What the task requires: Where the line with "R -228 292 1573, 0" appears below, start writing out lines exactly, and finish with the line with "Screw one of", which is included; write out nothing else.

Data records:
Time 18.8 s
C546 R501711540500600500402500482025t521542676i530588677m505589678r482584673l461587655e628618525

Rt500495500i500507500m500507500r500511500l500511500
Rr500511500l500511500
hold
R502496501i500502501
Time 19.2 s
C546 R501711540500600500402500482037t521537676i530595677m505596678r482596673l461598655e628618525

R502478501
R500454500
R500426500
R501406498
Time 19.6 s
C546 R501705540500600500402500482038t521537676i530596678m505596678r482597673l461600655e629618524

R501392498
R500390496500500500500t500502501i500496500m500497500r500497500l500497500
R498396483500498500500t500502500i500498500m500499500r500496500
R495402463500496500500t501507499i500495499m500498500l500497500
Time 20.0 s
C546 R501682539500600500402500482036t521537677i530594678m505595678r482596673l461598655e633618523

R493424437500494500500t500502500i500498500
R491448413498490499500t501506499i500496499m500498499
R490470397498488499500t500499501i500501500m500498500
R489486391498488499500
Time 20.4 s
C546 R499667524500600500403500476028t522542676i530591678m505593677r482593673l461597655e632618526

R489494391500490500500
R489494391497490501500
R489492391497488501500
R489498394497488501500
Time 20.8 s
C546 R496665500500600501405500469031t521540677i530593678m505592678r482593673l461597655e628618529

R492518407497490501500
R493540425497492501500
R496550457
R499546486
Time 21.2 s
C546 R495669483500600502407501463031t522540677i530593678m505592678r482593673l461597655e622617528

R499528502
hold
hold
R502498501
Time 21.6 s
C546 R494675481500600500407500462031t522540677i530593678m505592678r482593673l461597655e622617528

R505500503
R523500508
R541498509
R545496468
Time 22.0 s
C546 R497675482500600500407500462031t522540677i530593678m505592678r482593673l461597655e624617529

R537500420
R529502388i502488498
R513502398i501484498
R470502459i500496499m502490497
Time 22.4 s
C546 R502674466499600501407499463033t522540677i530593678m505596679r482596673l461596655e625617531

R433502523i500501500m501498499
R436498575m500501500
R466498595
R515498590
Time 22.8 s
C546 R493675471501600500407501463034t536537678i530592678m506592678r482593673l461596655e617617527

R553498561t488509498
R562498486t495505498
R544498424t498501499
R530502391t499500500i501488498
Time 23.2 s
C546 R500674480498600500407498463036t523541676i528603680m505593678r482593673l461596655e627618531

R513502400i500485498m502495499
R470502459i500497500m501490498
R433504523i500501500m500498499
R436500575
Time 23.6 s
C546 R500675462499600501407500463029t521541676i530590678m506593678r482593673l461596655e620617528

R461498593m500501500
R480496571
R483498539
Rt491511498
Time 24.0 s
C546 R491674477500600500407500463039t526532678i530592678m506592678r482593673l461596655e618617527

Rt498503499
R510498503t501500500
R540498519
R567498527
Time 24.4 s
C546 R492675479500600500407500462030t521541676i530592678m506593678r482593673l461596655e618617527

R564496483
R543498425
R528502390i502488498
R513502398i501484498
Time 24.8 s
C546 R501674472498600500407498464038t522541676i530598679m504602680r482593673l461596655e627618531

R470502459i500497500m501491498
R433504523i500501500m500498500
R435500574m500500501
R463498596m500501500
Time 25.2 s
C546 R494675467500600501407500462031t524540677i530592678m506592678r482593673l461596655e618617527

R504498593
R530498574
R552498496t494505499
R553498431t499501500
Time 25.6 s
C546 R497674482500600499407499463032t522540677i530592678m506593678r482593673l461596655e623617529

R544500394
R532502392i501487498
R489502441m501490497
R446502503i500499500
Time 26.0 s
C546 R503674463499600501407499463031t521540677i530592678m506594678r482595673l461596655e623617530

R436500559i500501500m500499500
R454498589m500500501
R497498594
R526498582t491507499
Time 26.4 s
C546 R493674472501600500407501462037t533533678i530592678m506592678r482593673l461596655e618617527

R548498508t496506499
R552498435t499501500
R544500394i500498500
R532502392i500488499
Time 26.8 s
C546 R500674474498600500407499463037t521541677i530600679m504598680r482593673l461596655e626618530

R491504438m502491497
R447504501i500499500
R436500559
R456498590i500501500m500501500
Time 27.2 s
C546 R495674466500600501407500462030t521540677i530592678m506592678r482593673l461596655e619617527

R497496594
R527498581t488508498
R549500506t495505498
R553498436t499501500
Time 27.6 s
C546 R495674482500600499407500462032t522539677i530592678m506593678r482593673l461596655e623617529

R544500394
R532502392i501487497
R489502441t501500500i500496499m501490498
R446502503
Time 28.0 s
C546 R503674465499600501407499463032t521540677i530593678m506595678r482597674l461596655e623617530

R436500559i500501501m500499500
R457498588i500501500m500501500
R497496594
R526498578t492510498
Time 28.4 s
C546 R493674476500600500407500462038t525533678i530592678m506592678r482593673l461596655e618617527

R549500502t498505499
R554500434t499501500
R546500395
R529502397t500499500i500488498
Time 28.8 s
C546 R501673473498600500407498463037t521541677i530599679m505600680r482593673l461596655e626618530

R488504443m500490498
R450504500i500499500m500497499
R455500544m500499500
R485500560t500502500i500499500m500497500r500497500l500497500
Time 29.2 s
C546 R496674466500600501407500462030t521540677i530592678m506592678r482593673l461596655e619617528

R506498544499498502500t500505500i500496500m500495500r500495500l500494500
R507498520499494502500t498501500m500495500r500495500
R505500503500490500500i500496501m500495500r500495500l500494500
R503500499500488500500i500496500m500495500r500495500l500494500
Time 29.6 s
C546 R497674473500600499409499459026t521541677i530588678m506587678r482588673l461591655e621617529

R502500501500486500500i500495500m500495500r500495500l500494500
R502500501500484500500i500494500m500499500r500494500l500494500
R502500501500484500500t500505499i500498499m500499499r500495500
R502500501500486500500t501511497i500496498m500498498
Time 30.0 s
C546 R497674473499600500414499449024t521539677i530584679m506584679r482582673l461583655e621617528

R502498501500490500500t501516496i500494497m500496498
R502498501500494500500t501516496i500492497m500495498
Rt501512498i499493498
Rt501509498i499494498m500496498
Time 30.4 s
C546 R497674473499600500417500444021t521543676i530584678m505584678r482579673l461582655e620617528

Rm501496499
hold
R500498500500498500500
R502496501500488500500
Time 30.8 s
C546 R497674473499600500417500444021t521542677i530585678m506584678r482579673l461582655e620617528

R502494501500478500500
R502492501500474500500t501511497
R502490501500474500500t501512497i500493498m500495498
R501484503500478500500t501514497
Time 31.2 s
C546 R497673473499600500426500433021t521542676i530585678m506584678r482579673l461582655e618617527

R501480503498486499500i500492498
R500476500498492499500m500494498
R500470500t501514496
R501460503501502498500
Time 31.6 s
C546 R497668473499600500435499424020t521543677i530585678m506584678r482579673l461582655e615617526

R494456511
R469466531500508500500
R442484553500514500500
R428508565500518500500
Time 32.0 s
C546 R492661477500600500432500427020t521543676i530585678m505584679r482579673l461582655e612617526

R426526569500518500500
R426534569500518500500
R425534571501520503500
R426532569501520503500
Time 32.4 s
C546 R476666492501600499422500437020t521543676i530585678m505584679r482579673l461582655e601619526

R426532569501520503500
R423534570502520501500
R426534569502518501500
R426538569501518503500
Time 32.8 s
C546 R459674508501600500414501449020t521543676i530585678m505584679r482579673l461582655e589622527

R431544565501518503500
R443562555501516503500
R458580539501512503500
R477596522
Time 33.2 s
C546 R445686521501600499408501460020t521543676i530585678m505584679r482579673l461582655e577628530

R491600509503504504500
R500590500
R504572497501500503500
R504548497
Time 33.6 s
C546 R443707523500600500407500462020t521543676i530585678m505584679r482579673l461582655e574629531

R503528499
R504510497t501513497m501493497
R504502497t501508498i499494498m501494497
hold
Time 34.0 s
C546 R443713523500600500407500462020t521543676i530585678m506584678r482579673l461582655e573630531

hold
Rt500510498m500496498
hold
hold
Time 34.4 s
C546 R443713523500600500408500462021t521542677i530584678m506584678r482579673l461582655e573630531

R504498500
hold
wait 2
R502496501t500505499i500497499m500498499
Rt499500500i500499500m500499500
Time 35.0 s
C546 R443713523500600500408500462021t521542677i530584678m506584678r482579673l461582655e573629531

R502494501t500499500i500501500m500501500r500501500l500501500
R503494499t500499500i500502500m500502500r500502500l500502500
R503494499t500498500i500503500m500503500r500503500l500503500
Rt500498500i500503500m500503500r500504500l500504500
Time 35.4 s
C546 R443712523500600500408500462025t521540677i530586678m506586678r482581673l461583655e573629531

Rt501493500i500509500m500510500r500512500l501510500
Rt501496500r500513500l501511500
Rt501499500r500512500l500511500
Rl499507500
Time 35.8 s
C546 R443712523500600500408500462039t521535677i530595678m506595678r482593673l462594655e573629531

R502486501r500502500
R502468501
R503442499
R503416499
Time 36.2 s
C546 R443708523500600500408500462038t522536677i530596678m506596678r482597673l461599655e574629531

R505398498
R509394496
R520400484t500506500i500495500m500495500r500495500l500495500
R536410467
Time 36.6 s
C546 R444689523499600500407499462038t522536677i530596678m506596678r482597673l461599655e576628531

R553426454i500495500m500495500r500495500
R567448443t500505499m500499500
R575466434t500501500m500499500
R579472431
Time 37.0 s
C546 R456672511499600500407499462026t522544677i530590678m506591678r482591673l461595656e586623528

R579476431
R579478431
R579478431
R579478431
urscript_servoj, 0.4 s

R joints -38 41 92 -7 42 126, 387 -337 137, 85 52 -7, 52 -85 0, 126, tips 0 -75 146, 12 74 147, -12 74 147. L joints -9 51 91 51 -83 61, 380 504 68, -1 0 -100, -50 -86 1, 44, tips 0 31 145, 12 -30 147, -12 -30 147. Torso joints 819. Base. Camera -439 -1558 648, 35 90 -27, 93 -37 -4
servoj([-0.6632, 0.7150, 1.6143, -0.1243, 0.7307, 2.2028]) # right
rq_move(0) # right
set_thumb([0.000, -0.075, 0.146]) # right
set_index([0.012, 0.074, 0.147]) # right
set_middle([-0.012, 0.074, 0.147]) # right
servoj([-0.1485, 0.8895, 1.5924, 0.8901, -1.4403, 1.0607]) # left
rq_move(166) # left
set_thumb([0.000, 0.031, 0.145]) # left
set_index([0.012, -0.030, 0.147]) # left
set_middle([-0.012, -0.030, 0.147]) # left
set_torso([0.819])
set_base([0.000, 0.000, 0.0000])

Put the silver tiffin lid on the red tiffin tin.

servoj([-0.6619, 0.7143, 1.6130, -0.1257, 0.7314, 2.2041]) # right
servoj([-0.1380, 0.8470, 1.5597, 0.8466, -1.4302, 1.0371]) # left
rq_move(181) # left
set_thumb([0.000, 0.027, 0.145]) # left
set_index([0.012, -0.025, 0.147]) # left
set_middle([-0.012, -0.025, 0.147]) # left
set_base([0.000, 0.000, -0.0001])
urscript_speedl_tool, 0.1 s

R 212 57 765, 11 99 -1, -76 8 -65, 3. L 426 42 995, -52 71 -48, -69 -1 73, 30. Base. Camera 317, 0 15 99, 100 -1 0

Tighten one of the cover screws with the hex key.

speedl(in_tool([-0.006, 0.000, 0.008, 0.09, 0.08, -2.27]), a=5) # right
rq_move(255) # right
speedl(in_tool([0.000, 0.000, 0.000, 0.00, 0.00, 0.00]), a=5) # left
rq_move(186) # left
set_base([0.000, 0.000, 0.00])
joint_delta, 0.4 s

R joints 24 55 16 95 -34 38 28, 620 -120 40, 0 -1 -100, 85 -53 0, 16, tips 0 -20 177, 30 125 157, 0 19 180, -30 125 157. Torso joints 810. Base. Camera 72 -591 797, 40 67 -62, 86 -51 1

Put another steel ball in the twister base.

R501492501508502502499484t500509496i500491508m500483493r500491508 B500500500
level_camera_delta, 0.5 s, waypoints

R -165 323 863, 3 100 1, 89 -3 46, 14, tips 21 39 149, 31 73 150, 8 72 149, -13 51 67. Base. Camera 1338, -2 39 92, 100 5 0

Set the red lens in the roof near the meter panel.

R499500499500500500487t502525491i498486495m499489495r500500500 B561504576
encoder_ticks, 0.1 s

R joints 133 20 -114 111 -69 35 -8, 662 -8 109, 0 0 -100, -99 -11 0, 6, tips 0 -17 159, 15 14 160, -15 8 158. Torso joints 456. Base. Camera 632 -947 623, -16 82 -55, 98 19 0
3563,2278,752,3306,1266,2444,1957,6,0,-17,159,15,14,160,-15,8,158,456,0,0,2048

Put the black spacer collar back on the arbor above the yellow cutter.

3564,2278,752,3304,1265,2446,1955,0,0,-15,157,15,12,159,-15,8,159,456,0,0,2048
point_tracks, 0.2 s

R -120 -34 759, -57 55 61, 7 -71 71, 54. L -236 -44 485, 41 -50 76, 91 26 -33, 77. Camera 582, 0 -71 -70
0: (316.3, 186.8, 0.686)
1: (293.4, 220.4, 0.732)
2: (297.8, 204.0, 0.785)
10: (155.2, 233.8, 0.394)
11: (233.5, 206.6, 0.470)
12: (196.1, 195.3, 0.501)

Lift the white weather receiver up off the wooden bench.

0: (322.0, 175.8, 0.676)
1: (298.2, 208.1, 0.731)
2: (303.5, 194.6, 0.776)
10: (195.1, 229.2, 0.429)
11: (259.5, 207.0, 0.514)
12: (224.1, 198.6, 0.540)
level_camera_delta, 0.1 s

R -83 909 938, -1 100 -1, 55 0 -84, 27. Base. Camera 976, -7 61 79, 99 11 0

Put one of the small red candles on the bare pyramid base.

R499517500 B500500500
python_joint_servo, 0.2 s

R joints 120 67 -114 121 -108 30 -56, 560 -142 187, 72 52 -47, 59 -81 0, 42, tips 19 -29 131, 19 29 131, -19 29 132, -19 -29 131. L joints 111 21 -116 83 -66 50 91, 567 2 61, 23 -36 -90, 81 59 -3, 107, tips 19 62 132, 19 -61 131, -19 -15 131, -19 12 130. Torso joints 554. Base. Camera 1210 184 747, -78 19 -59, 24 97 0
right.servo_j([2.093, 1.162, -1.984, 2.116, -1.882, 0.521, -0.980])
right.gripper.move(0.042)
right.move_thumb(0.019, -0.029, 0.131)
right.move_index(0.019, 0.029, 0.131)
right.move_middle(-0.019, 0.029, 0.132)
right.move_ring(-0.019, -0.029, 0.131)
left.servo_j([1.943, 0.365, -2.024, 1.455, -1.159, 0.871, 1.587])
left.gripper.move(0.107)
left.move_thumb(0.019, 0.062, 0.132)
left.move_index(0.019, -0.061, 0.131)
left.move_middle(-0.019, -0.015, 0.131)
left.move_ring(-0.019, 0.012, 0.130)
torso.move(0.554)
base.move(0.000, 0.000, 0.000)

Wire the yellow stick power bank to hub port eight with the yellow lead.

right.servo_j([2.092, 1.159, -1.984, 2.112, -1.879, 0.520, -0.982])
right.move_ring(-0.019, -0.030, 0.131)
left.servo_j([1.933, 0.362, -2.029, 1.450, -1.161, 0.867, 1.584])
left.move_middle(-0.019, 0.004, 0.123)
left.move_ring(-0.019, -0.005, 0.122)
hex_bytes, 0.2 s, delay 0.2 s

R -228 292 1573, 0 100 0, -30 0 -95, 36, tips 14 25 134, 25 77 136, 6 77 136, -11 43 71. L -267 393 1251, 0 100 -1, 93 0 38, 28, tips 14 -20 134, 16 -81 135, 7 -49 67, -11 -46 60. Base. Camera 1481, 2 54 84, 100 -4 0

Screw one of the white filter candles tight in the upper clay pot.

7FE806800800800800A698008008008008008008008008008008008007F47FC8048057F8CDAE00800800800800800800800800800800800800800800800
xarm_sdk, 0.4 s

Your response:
R -228 292 1573, 0 100 0, -30 0 -95, 36, tips 14 25 134, 25 77 136, 6 77 136, -11 43 71. L -267 393 1251, 0 100 -1, 93 0 38, 28, tips 14 -20 134, 16 -81 135, 7 -49 67, -11 -46 60. Base. Camera 1481, 2 54 84, 100 -4 0

Screw one of the white filter candles tight in the upper clay pot.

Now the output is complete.